I have an R function that loads, processes, and saves many files. Here is a dummy version:
load_process_saveFiles <- function(onlyFiles = c()){
allFiles <- paste(LETTERS, '.csv', sep = '')
# If desired, only include certain files
if(length(onlyFiles) > 0){
allFiles <- allFiles[allFiles %in% onlyFiles]
}
for(file in allFiles){
# load file
rawFile <- file
# Run a super long function
processedFile <- rawFile
# Save file
# write.csv(processedFile, paste('./Other/Path/', file, sep = ''), row.names = FALSE)
cat('\nDone with file ', file, sep = '')
}
}
It has to run through about 30 files, and each one takes about 3 minutes. It can be very time consuming to loop through the entire thing. What I'd like to do is run each one separately at the same time so that it would take 3 minutes all together instead of 3 x 30 = 90 minutes.
I know I can achieve this by creating a bunch of RStudio sessions or many terminal tabs, but I can't handle having that many sessions or tabs open at once.

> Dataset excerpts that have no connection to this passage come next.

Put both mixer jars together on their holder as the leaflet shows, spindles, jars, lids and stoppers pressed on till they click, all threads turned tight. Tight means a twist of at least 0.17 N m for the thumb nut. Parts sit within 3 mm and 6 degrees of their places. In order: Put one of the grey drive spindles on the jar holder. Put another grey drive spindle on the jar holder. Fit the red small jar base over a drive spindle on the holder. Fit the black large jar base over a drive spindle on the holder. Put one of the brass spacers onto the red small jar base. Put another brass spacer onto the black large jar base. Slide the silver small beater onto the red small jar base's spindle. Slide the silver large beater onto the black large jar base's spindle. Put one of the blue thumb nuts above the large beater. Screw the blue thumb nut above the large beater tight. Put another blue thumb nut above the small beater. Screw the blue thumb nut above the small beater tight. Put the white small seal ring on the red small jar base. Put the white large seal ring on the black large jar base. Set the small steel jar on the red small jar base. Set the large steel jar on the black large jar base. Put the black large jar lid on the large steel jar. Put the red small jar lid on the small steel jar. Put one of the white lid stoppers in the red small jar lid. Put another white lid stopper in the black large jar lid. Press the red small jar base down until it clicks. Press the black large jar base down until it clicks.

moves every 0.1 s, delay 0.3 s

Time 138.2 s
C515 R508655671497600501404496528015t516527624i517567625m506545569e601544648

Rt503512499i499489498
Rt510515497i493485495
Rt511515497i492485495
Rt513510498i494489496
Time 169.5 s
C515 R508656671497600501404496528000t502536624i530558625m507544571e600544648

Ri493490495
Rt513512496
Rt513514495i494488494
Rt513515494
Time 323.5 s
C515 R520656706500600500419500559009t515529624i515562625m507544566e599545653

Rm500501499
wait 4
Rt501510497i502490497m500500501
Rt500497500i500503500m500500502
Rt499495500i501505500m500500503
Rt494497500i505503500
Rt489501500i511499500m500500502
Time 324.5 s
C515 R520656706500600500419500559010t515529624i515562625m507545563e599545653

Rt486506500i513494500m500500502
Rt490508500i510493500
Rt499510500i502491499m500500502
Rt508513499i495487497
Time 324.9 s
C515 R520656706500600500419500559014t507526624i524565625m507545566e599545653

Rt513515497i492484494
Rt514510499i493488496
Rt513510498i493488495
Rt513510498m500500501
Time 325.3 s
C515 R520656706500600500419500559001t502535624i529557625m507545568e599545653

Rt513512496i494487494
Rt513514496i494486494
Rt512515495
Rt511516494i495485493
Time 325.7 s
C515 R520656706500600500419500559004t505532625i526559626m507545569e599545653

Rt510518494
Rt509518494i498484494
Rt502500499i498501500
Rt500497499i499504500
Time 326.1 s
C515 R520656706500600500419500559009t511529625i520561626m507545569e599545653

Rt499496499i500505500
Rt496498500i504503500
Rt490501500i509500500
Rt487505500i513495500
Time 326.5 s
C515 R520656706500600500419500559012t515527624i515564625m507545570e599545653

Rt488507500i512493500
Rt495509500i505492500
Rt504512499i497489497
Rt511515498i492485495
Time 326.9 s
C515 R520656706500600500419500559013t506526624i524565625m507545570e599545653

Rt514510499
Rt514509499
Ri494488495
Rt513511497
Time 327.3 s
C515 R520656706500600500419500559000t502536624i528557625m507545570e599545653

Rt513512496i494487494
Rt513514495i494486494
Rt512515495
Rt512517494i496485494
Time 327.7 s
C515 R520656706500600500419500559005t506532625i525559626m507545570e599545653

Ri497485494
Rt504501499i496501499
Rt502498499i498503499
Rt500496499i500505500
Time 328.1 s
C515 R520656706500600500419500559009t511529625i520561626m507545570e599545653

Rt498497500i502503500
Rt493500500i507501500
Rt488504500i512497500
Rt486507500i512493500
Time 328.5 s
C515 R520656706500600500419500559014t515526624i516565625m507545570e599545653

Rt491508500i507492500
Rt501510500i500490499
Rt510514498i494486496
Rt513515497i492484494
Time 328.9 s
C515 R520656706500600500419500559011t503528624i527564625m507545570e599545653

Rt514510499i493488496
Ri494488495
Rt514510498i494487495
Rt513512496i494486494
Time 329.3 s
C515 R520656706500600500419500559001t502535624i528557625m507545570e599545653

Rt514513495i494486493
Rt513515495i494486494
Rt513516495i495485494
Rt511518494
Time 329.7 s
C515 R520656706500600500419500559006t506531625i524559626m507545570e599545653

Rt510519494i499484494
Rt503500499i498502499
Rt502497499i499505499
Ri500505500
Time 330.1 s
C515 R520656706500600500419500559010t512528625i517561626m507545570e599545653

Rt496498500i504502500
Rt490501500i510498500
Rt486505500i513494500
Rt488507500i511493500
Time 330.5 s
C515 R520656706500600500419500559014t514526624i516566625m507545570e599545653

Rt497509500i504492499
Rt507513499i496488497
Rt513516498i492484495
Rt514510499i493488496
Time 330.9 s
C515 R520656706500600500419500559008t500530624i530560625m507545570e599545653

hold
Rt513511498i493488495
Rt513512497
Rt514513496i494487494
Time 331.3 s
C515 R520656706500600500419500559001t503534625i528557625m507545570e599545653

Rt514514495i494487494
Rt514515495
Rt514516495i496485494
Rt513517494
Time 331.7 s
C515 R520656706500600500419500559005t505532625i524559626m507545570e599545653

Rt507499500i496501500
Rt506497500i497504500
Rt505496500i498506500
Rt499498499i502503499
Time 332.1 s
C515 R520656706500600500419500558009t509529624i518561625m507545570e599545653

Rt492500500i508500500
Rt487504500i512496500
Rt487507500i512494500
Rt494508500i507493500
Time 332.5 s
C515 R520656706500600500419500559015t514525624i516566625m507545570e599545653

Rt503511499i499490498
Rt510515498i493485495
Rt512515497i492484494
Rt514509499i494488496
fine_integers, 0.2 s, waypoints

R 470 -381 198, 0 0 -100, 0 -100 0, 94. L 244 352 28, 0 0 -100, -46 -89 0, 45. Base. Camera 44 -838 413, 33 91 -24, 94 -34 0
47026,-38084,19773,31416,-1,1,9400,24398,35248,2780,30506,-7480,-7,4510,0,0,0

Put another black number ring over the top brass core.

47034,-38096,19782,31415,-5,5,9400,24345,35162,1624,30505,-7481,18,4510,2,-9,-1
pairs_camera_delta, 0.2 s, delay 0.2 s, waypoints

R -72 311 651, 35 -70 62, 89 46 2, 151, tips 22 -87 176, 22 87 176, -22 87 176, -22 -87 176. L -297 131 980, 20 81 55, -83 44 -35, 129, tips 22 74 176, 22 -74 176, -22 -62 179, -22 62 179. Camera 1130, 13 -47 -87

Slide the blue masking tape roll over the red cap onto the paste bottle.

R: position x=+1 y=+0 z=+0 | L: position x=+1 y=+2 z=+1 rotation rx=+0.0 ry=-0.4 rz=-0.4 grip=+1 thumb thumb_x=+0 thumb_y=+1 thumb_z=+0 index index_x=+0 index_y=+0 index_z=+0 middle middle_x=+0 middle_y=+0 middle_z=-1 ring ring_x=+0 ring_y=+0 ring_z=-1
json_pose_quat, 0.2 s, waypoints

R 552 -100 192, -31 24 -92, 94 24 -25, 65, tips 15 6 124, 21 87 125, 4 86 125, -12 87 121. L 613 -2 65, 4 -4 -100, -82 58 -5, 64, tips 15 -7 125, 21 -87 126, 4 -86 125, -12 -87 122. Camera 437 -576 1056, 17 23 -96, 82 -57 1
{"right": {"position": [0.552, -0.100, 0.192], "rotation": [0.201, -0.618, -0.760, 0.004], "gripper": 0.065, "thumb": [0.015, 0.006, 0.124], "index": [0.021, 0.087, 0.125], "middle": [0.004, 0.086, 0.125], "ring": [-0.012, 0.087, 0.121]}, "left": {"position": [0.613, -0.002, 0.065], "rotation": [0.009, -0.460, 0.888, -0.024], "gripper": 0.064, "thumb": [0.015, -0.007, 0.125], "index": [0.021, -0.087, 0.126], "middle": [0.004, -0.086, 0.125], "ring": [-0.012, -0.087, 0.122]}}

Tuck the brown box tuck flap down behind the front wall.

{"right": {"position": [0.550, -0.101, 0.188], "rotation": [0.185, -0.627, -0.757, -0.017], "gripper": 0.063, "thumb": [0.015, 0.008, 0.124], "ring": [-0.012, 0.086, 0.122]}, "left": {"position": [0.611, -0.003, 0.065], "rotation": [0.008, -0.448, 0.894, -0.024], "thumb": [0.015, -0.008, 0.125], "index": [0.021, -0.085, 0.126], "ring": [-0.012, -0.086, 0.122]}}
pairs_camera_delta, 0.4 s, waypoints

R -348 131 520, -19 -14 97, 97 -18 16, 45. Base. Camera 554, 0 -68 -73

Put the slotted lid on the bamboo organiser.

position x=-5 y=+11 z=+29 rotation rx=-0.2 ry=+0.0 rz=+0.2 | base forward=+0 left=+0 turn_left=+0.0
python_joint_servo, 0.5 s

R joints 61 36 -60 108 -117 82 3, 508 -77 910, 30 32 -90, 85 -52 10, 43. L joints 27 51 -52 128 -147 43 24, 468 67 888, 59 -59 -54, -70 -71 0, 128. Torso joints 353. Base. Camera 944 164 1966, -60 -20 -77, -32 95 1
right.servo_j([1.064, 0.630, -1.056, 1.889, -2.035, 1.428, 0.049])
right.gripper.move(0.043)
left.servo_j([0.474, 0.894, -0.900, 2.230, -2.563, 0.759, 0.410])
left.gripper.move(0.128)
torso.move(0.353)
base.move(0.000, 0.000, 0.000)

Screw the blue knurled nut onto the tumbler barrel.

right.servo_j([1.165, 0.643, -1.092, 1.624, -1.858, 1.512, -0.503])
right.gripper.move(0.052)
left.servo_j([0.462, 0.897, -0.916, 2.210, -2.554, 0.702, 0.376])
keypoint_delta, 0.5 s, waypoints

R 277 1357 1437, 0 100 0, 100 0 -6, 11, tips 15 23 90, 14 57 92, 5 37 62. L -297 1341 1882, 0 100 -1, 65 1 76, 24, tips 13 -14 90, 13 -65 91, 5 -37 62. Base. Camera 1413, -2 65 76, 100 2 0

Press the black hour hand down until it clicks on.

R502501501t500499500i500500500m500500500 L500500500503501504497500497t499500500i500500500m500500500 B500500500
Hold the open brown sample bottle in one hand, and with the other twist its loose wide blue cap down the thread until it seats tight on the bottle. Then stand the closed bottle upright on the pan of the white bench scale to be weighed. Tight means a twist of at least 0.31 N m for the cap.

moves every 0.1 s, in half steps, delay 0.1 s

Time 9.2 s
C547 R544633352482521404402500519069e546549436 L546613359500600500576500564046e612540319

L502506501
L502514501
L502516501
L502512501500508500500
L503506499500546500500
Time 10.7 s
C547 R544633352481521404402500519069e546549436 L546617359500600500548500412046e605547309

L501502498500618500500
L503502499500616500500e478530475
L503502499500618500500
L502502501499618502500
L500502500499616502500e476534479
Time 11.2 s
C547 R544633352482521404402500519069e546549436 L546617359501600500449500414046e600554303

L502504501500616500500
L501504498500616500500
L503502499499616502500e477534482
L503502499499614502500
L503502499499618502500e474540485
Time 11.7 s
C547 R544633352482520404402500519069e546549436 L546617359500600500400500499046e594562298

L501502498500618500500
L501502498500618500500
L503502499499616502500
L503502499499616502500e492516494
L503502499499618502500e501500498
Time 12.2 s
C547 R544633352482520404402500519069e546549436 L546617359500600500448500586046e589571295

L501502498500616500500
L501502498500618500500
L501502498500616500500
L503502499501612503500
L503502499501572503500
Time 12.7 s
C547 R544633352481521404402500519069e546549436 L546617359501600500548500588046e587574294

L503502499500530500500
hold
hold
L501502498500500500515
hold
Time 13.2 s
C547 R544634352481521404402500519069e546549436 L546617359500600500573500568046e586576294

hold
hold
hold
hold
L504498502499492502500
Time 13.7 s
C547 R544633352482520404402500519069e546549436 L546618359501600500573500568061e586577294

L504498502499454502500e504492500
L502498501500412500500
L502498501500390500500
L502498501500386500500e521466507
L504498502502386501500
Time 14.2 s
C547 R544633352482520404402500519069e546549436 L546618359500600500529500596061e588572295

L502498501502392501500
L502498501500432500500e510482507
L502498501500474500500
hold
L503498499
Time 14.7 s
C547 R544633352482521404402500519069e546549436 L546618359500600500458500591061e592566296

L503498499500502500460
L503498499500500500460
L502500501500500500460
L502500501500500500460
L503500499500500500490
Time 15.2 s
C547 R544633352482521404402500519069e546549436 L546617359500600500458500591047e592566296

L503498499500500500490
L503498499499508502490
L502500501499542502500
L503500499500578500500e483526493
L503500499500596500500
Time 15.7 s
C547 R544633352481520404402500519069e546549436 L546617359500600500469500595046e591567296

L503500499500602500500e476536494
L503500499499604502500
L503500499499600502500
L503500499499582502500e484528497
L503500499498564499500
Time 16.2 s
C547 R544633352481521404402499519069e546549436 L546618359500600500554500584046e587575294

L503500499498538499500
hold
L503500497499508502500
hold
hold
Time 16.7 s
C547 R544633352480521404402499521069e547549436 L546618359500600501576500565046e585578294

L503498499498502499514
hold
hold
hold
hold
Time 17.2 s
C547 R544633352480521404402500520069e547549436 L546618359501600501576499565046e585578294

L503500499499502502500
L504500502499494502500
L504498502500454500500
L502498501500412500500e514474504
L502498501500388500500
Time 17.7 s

Ideally, I'd like to have all of the files with separate functions listed in one batchRun.R
file which I can run from the terminal:
source('./PathToFunction/load_process_saveFiles.R')
load_process_saveFiles(onlyFiles = 'A.csv')
load_process_saveFiles(onlyFiles = 'B.csv')
load_process_saveFiles(onlyFiles = 'C.csv')
load_process_saveFiles(onlyFiles = 'D.csv')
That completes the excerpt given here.